Поручик Лбов убеждал привезшего в штаб XX корпуса распоряжение из штаба, капитана Малеванова, что немецкая телеграмма, несомненно, провокационная, и нельзя на ней строить стратегические расчеты. Так и случилось. Когда левый фланг армии Рененкампфа был ослаблен переброской войск на правый фланг, Гинденбург, без всяких подкреплений с французского фронта, повернул свои войска от разбитой армии Самсонова на левый фланг нашей I-й армии, на краю которого стоял II корпус (генерала Шейдемана). II-й корпус натиска не выдержал и начала отступать. А за ним началось бестолковое, беспорядочное отступление всей армии, без бою бросавшей орудия и обозы. Корпуса правого фланга отходили под давлением немецкого резервного корпуса и I кавалерийской дивизии. Командующий армией сам создавал панику. 27-го августа он быстро уехал из Гумбинена в Вержболово, а оттуда в Ковно. В Вержболове была усилена охрана его поезда: на всех площадках вагонов были выставлены вооруженные солдаты. С 27-го авг. Рененкампф уже фактически не управлял армией, потеряв связь с нею или, что вернее, бросив ее на волю судьбы. Еще хуже были его, предшествовавшие этому факту, приказы. В одном он говорил: "пробиваться штыками, где можно", когда на самом деле нигде почти не надо было пробиваться. Можно себе представить настроение частей после этого приказа, когда каждый имел право и основание заключить, что армия {149} окружена. В другом приказе он предписывал: "войскам отходить к Ковно", после чего все потянулись на Вержболовское шоссе, как на более удобную дорогу. Последнее скоро оказалось запруженным обозами и парками.

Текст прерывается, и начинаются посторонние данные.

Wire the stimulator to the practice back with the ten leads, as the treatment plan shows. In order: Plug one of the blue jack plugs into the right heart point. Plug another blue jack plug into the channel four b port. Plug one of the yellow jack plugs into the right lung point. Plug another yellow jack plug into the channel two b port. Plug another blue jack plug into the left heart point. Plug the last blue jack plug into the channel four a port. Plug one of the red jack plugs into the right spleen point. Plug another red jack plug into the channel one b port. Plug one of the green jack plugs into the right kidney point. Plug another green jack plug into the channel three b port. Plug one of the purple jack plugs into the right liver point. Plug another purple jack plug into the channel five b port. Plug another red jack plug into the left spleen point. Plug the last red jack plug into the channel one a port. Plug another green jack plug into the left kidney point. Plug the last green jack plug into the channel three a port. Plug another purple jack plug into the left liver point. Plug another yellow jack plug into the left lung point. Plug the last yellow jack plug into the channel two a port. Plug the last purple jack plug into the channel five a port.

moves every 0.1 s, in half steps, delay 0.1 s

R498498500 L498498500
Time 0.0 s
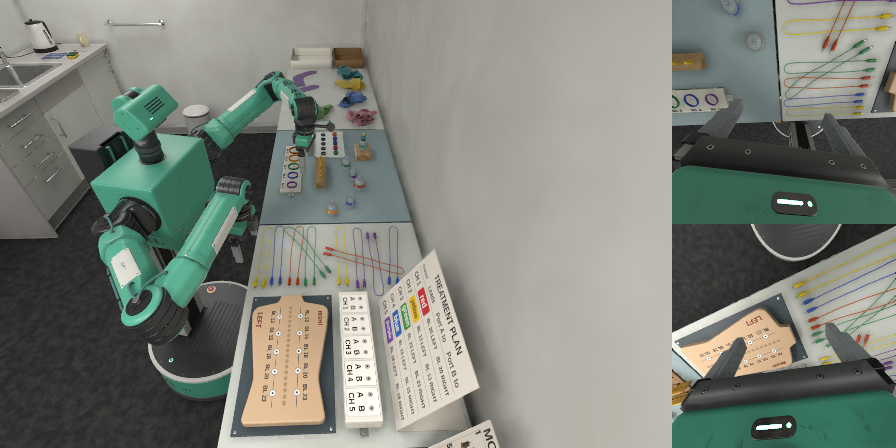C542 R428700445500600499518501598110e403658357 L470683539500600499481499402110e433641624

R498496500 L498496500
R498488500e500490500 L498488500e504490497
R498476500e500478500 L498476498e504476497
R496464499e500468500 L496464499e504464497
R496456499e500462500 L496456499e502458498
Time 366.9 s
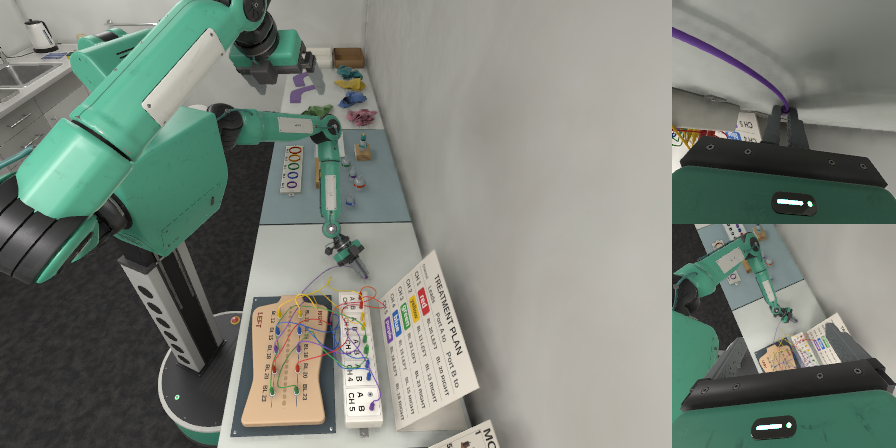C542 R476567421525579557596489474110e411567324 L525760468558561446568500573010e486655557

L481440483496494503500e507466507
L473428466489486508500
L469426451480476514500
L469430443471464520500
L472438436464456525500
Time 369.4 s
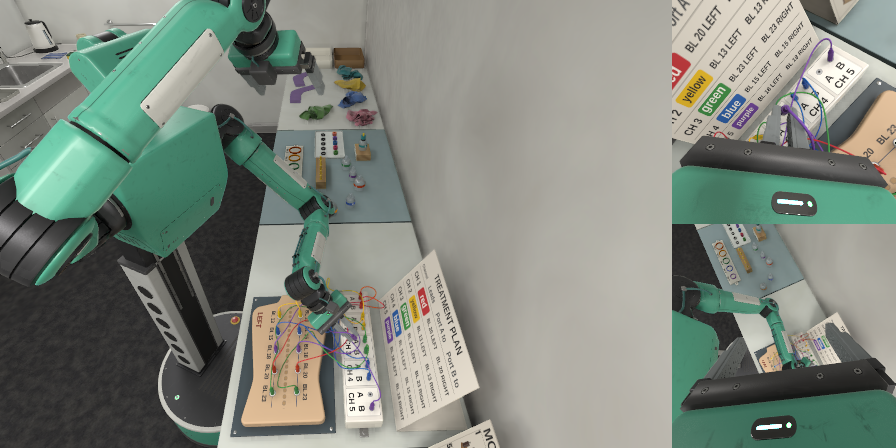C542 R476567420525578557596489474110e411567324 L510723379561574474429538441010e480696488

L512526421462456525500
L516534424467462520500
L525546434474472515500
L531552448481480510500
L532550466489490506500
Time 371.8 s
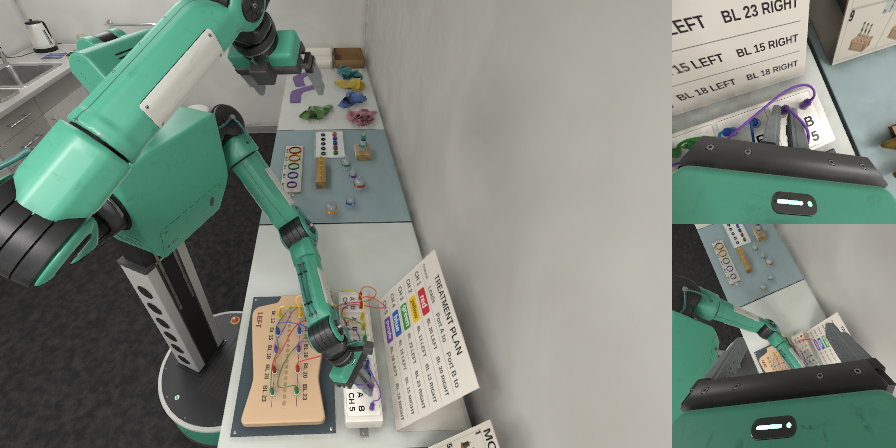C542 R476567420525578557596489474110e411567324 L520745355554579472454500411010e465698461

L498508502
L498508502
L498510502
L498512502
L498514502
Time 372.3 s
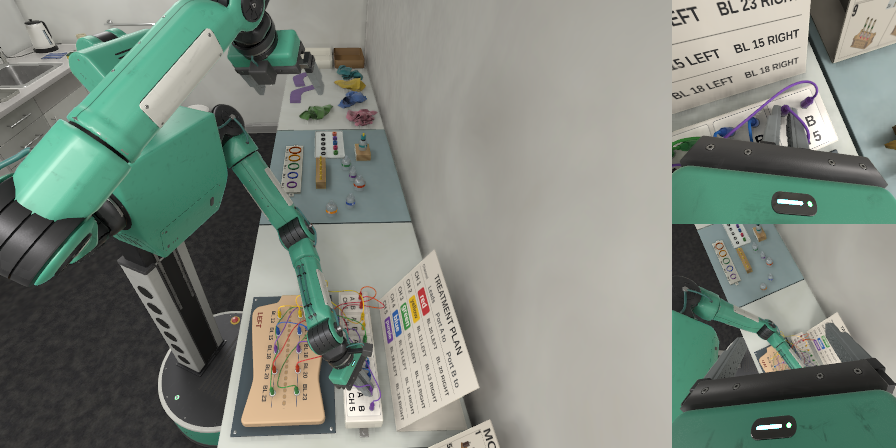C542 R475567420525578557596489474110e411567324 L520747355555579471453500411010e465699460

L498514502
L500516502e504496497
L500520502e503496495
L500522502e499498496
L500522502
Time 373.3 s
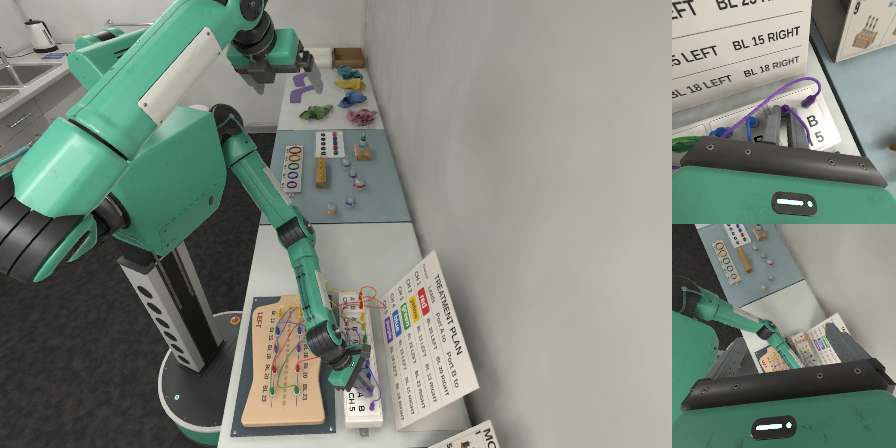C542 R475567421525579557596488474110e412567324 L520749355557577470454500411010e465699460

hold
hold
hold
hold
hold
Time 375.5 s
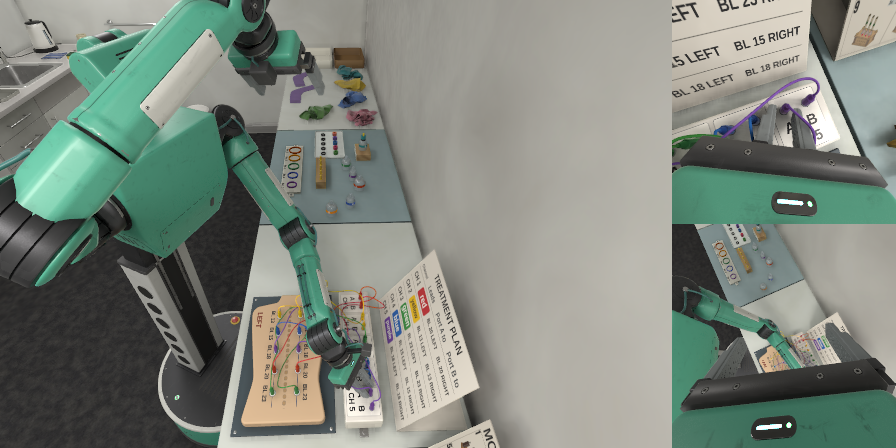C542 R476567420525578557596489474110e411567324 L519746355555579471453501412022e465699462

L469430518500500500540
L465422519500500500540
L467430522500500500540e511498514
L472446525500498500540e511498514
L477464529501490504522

А в это самое время генерал Рененкампф слал донесения в Ставку: "Армия отступает, выдерживая страшный натиск двенадцати немецких корпусов"... "Армия геройски отбивается от во много раз превосходящих сил противника"... "Двадцатый наш корпус окружен" и пр.
Только 2-го сентября остановились наши войска и тут увидели своего "героя" командующего. Объезжая полки, генерал Рененкампф благодарил их за "геройскую" службу. Но он остался очень недоволен, узнав, в ХХ-м корпусе, что последний совсем не был окружен. При этом отрешил от должности начальника штаба XX корпуса генерала Шемякина за то, что последний не донес, что в приданном к корпусу тяжелом дивизионе уцелело 20 орудий (потеряно было 4 орудия). Заявление командира корпуса, что доносят о потерянных, а не об уцелевших орудиях, еще более обозлило Командующего (Небезынтересно, что начальником оперативного отделения штаба I армии был тогда полковник Генерального Штаба Каменев, потом знаменитый красный главковерх.).
Во время отступления 1-я армия бросила (в бою и без боя) свыше ста орудий. Генерал Рененкампф, донося о "геройском" отступлении, об этой потере умалчивал, а чтобы восполнить потерянное, он потребовал затем выслать ему: сто тел, сто лафетов, двести колес и пр. Вверху, по-видимому, поняли его и ответили, что лучше вышлют ему сто орудий в целом, чем в разобранном виде.
Не оправдавший в этом последнем деле своей репутации выдающегося боевого генерала, генерал Рененкампф предусмотрительно позаботился об охране своего {150} собственного благополучия.
Он очень предусмотрительно устроил при себе на должности генерала для поручений свиты его величества генерала, князя Белосельского-Белозерского, бывшего раньше командиром лейб-гвардии Уланского полка, а потом командиром бригады Гвардейской кавалерии, человека, сильного своими связями при дворе. По-видимому, он и сам был близок к царю и царице. А главное, на его родной сестре был женат чрезвычайно близкий в то время к царю, как и к великому князю, князь В. Н. Орлов, начальник походной Его Величества канцелярии. Этот князь Белосельский-Белозерский в штабе I-й армии сразу стал самым близким лицом к Рененкампфу и, как мы увидим, и после описанной неприятной истории помог ему сухим выйти из воды.
2-3-го сентября в Ставке перестали беспокоиться за армию Рененкампфа. В один из этих дней, сидя за завтраком, Верховный осторожно, чтобы не обратили внимание другие, но довольно определенно объяснил мне, что Рененкампф сравнительно благополучно вышел из чрезвычайно тяжелого положения, и теперь положение его армии можно считать совершенно обеспеченным. А затем, взяв свое меню завтрака, на оборотной его стороне написал карандашом: "Это не чудо, а сверхчудо". и передал его мне, сказавши: "Сохраните у себя".
Постигшая наши войска, насколько кошмарная, настолько же и позорная катастрофа в Восточной Пруссии чрезвычайно характерна не только для данного случая, но в значительной степени и для всего последующего времени войны.